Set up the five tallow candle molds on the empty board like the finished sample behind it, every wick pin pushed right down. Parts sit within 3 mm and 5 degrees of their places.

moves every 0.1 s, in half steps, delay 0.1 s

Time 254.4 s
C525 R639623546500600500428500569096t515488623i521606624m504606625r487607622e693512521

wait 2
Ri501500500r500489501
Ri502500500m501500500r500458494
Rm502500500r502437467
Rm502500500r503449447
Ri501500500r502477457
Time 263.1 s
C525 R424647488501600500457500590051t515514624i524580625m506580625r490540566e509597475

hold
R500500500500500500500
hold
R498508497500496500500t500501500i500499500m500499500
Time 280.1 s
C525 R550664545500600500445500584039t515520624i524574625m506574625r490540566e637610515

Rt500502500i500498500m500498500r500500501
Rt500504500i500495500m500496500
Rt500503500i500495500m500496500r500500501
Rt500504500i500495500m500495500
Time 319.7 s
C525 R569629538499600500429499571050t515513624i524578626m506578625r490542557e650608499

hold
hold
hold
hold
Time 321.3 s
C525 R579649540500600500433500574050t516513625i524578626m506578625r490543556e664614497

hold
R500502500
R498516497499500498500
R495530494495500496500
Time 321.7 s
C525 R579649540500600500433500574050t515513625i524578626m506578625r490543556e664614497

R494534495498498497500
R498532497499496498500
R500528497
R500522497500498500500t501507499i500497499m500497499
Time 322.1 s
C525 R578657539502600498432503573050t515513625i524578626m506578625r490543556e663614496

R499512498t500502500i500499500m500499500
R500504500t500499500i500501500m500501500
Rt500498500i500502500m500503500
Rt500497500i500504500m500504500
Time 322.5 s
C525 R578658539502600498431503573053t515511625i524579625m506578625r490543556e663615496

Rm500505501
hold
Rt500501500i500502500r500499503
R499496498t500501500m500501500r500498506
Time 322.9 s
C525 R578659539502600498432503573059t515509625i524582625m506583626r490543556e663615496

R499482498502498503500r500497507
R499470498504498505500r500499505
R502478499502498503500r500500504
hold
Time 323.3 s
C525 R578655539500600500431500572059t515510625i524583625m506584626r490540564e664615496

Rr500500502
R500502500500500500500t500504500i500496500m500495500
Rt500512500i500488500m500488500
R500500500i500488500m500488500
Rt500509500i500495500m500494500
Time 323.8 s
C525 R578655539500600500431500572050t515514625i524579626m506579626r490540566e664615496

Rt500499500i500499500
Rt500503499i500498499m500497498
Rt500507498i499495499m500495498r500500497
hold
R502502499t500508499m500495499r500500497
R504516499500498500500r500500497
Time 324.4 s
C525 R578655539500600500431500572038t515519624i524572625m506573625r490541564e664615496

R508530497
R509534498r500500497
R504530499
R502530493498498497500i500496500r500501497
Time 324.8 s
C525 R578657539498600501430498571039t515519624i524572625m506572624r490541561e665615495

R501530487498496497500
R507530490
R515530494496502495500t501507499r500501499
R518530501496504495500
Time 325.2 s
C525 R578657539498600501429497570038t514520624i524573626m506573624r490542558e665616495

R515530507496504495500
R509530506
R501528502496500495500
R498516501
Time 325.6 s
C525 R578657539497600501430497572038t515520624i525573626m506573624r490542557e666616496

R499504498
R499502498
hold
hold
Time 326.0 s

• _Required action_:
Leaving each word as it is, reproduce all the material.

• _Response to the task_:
Set up the five tallow candle molds on the empty board like the finished sample behind it, every wick pin pushed right down. Parts sit within 3 mm and 5 degrees of their places.

moves every 0.1 s, in half steps, delay 0.1 s

Time 254.4 s
C525 R639623546500600500428500569096t515488623i521606624m504606625r487607622e693512521

wait 2
Ri501500500r500489501
Ri502500500m501500500r500458494
Rm502500500r502437467
Rm502500500r503449447
Ri501500500r502477457
Time 263.1 s
C525 R424647488501600500457500590051t515514624i524580625m506580625r490540566e509597475

hold
R500500500500500500500
hold
R498508497500496500500t500501500i500499500m500499500
Time 280.1 s
C525 R550664545500600500445500584039t515520624i524574625m506574625r490540566e637610515

Rt500502500i500498500m500498500r500500501
Rt500504500i500495500m500496500
Rt500503500i500495500m500496500r500500501
Rt500504500i500495500m500495500
Time 319.7 s
C525 R569629538499600500429499571050t515513624i524578626m506578625r490542557e650608499

hold
hold
hold
hold
Time 321.3 s
C525 R579649540500600500433500574050t516513625i524578626m506578625r490543556e664614497

hold
R500502500
R498516497499500498500
R495530494495500496500
Time 321.7 s
C525 R579649540500600500433500574050t515513625i524578626m506578625r490543556e664614497

R494534495498498497500
R498532497499496498500
R500528497
R500522497500498500500t501507499i500497499m500497499
Time 322.1 s
C525 R578657539502600498432503573050t515513625i524578626m506578625r490543556e663614496

R499512498t500502500i500499500m500499500
R500504500t500499500i500501500m500501500
Rt500498500i500502500m500503500
Rt500497500i500504500m500504500
Time 322.5 s
C525 R578658539502600498431503573053t515511625i524579625m506578625r490543556e663615496

Rm500505501
hold
Rt500501500i500502500r500499503
R499496498t500501500m500501500r500498506
Time 322.9 s
C525 R578659539502600498432503573059t515509625i524582625m506583626r490543556e663615496

R499482498502498503500r500497507
R499470498504498505500r500499505
R502478499502498503500r500500504
hold
Time 323.3 s
C525 R578655539500600500431500572059t515510625i524583625m506584626r490540564e664615496

Rr500500502
R500502500500500500500t500504500i500496500m500495500
Rt500512500i500488500m500488500
R500500500i500488500m500488500
Rt500509500i500495500m500494500
Time 323.8 s
C525 R578655539500600500431500572050t515514625i524579626m506579626r490540566e664615496

Rt500499500i500499500
Rt500503499i500498499m500497498
Rt500507498i499495499m500495498r500500497
hold
R502502499t500508499m500495499r500500497
R504516499500498500500r500500497
Time 324.4 s
C525 R578655539500600500431500572038t515519624i524572625m506573625r490541564e664615496

R508530497
R509534498r500500497
R504530499
R502530493498498497500i500496500r500501497
Time 324.8 s
C525 R578657539498600501430498571039t515519624i524572625m506572624r490541561e665615495

R501530487498496497500
R507530490
R515530494496502495500t501507499r500501499
R518530501496504495500
Time 325.2 s
C525 R578657539498600501429497570038t514520624i524573626m506573624r490542558e665616495

R515530507496504495500
R509530506
R501528502496500495500
R498516501
Time 325.6 s
C525 R578657539497600501430497572038t515520624i525573626m506573624r490542557e666616496

R499504498
R499502498
hold
hold
Time 326.0 s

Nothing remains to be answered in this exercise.